/reinforce

A series of Jupyter Notebooks documenting how I learn policy-based reinforcement learning.

Primary LanguageJupyter Notebook

Policy-based Reinforcement Learning using PyTorch

Overview

In this folder, I have a series of Jupyter Notebooks documenting my learning of policy-based reinforcement learning.
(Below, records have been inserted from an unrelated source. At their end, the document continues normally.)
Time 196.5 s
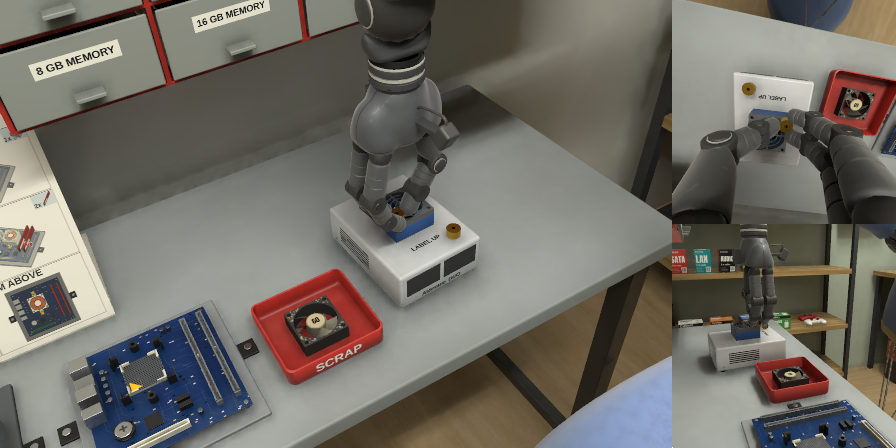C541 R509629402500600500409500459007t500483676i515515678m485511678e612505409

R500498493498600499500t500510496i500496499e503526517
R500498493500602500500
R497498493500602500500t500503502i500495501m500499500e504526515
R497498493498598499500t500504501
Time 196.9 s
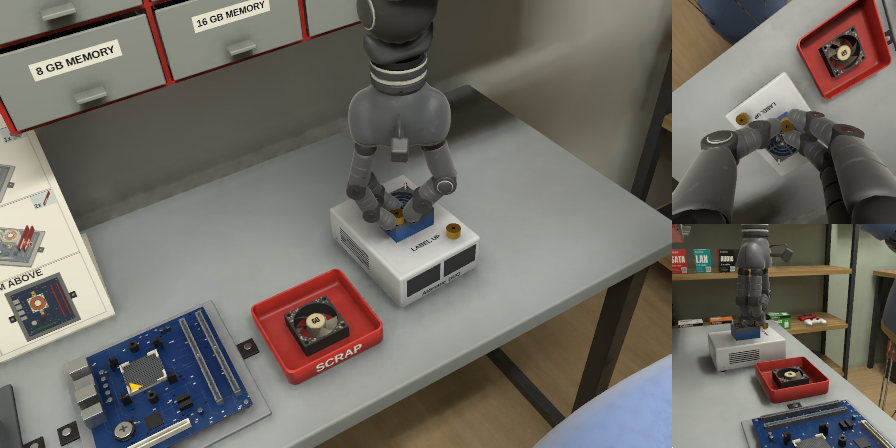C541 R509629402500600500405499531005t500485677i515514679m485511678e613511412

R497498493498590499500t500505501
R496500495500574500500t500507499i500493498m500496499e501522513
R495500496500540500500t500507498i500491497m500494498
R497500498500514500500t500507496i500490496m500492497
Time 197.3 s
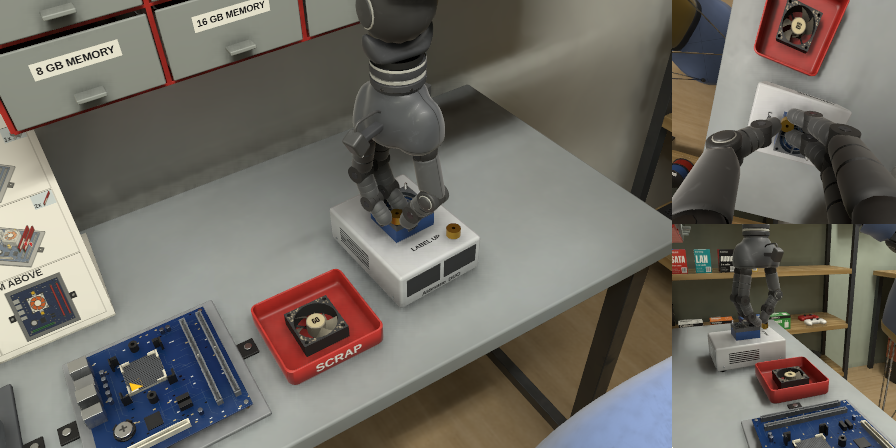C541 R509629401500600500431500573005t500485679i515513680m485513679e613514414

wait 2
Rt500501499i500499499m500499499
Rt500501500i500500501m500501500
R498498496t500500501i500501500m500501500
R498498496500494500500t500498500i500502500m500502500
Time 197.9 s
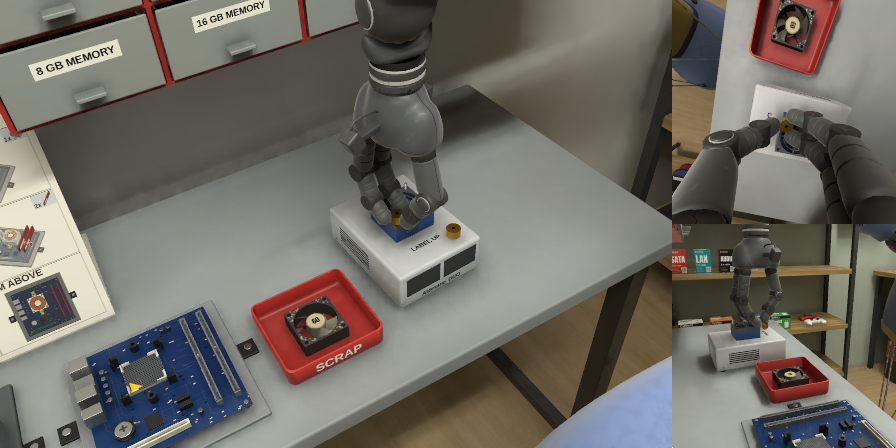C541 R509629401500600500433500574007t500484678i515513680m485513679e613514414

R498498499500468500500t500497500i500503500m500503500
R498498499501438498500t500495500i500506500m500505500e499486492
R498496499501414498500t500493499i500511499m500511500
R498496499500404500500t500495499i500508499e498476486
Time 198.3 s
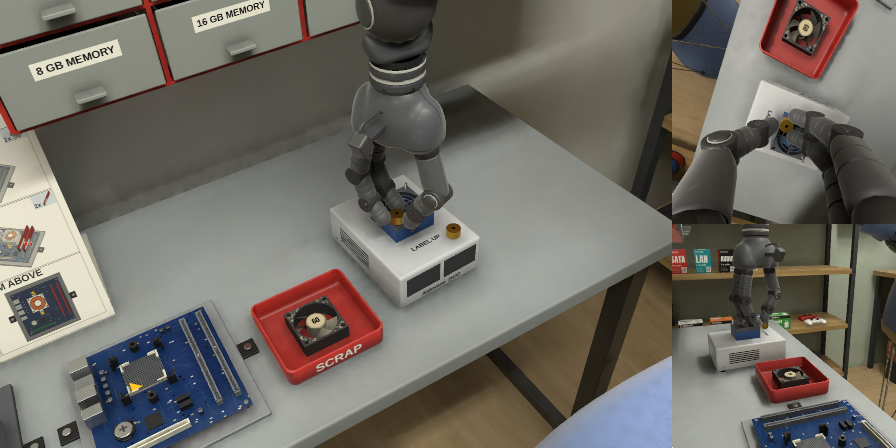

They implement:

  • Andrej Karpathy's REINFORCE agent written in Python and numpy for Pong (Atari)
  • PyTorch's example codes for REINFORCE and Actor-Critic for Cartpole
  • My REINFORCE and Actor-Critic agents written in PyTorch for Pong

I discovered that getting RL models to work is a lot more difficult than getting convolutional neural networks to perform supervised learning tasks such as image classification:

  • The hyperparameters is different. There is learning rate, but no regularization.
  • The training workflow is very different. Instead of performing a forward pass on the data followed by a backward pass as in image classification, policy-based RL involves running the forward pass hundreds to thousands of games steps in an episode (depending on the game), accumulating a stack of rewards and log-probability along the way, then using these accumulated data to perform a single backward pass to update the policy parameters.
  • Policy-based RL is gradient ascent instead of gradient descent.
  • There are many local optima in the policy landscape and the agent can easily get trapped in these local optima. They easily get content being "King of the Small Hill".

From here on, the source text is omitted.